What are we fighting for? (Continued)

Audio reading

Audio reading by Polly on Amazon Web Services

War and Security · Political Power · politics

Don’t ask me, I don’t give a damn.

Next stop is Vietnam.

Five, six, seven—open up the pearly gates.

There ain’t no time to wonder why.

Whoopee—we’re all gonna die.

The power of the song lies in that contradiction. The melody makes people smile. The lyrics make them wince. It sounds playful on the surface, but underneath runs a skeptical question that many young Americans were beginning to ask privately as the war escalated.

That question was never really about Vietnam alone. It was about a broader pattern in American political life that becomes visible whenever the country moves toward war. The language used by leaders tends to follow a familiar script. A distant crisis emerges and gradually occupies the headlines. Officials speak about national credibility, strategic interests, and the importance of standing firm. Maps appear on television screens, arrows tracing possible battle lines. Commentators reassure the public that the conflict will likely be limited or short-lived.
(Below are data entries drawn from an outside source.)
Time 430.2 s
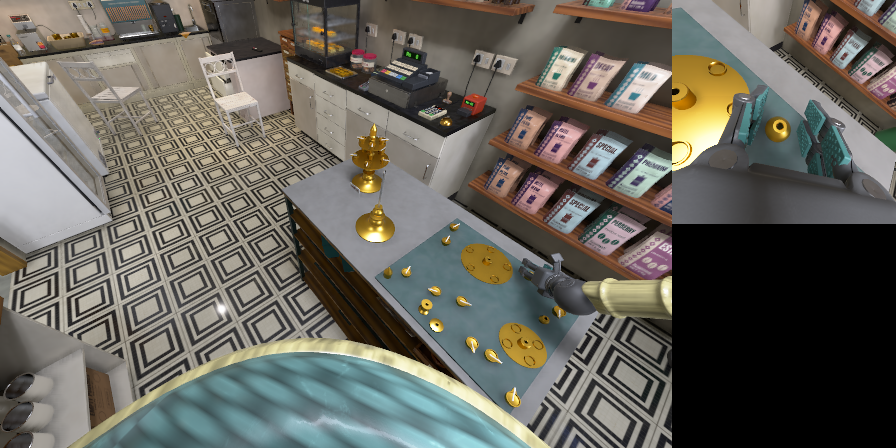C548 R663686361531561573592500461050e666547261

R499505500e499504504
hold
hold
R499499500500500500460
Only later do the doubts begin to surface.

During the Vietnam era, protest musicians captured that recurring tension with unusual clarity. Bob Dylan wrote Masters of War, a stark condemnation of the institutions that sustain conflict, while John Fogerty and Creedence Clearwater Revival turned the anger of draft-age America into the driving rhythm of Fortunate Son. Different songs, different voices, but each circled the same uncomfortable suspicion: that the language of war often drifts away from the experience of the people asked to fight it.

Country Joe McDonald approached that suspicion through humor. By presenting war as a jaunty sing-along, he exposed the absurdity that sometimes hides inside official rhetoric. Politicians wave flags and promise victory while military leaders speak confidently about strategy. Meanwhile young soldiers march toward a battlefield that the audience suspects will be far more complicated than the speeches suggest.

The joke works because the audience already understands it.

That shared recognition reached its most famous moment in August 1969 when McDonald stepped onto the stage at the Woodstock festival. The appearance was nearly accidental. His band had been delayed, and the organizers asked him to fill time alone with an acoustic guitar. Facing a crowd that stretched across the muddy hillside, McDonald began with the playful call-and-response routine known as the “Fish Cheer,” leading the audience through a shouted sequence of letters that culminated in an irreverent punchline.

Half a million voices joined him.

Then he played the song.

The footage from Woodstock captures something remarkable. The crowd is laughing, singing along to lyrics about death and futility as if they were chanting at a football game. Yet beneath the laughter is a deeper emotion. Many of the young people in that field were draft-age. Some already had friends fighting overseas.